He talked to leaders of the Greater Omaha Chamber of Commerce about possible tax hike options.

Suttle came away thinking that they understood the need and that they had indicated which taxes were preferable.

He came up with a property tax hike, a new tax on restaurant, bar and catering tabs, and a higher wheel tax to pay for street maintenance. He scrapped a possible occupation tax on Omaha workers and their employers because business leaders seemed most opposed to it.

But after Suttle unveiled his proposal, the chamber came out against raising taxes in the current climate. The chamber urged deeper — though unspecified — spending cuts, saying funding could be restored when the economy improved.

“I was flabbergasted,” Suttle said.

To the engineer, it seemed as though a policy analysis about the merits of various tax options had suddenly shifted into a political, anti-tax stance that didn't consider the city's budget needs or the limits of his mayoral power.

To the chamber leaders, it seemed as though Suttle had made up his mind to raise taxes and hadn't pick up on their opposition to any tax increase.

Others echoed that sentiment.

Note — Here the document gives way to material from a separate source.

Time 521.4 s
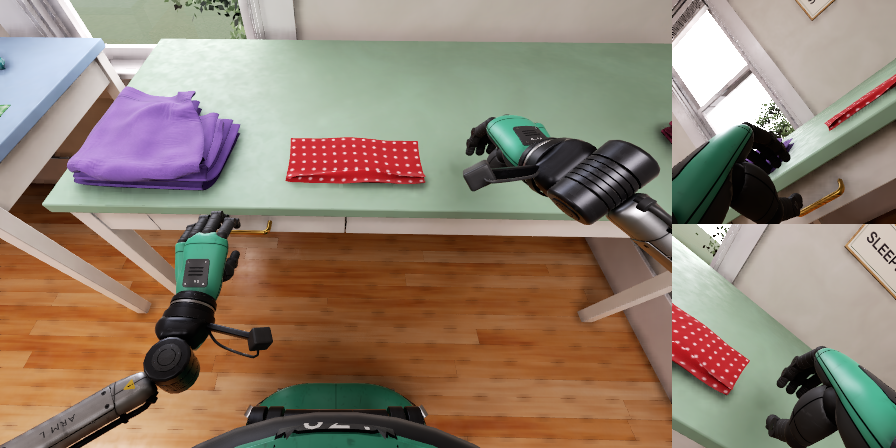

At public budget forums, Suttle demonstrated a willingness to let citizens tell him he was wrong. He'd praise those critics for raising good questions — then tell them why he was right.

“I didn't see anything that would cause me to change my mind,” he said after one forum in 2009. “We're going to stay on plan.”

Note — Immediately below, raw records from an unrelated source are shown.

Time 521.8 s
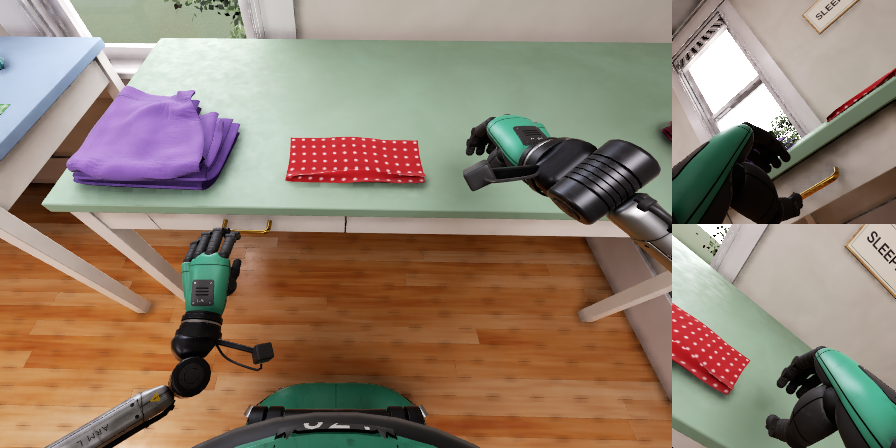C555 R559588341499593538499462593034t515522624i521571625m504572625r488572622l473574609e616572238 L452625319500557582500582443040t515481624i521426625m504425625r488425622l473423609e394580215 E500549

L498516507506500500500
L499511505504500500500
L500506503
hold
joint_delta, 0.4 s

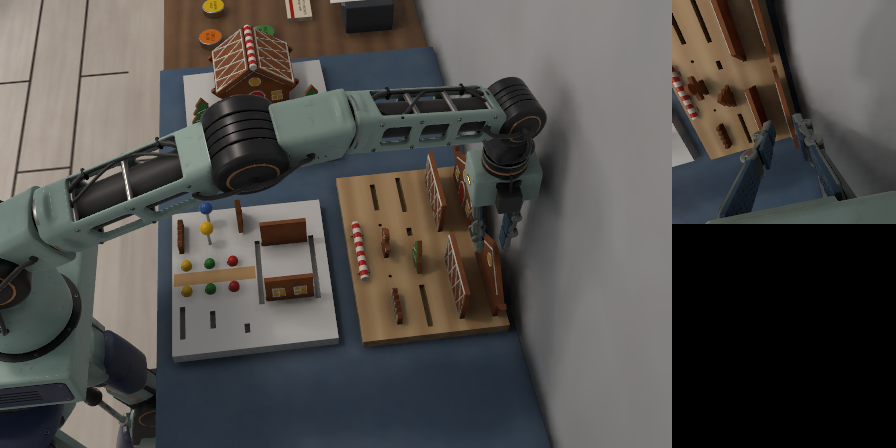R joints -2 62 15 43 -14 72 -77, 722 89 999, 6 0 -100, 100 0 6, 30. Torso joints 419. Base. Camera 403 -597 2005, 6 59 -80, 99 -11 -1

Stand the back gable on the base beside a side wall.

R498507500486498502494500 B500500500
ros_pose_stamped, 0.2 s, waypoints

By summer, Suttle was facing catcalls from audiences at budget forums. After one session, a group of people surrounded him and peppered him with questions.

Suttle chalked up the opposition to natural hostility to tax hikes.

What he didn't appear to hear: concerns that tax money would be squandered on excessive pay, lavish pension benefits and wasteful spending.

Suttle's early decisions with the car lease and aides' salaries were still undermining his credibility on spending issues.

In fact, he had become a sort of magnet for criticism about spending, even on issues his administration didn't originate: the Qwest Center, the Bob Kerrey Pedestrian Bridge, the new downtown ballpark, large pensions for police and firefighters who retire in their 40s.

It didn't help that Suttle was selling a mixed message.

On the one hand, he contended, the budget was so tight that tax hikes were essential.

On the other, he proposed a $2.3 million advertising campaign to promote tourism and a $1.5 million effort to reduce school dropouts.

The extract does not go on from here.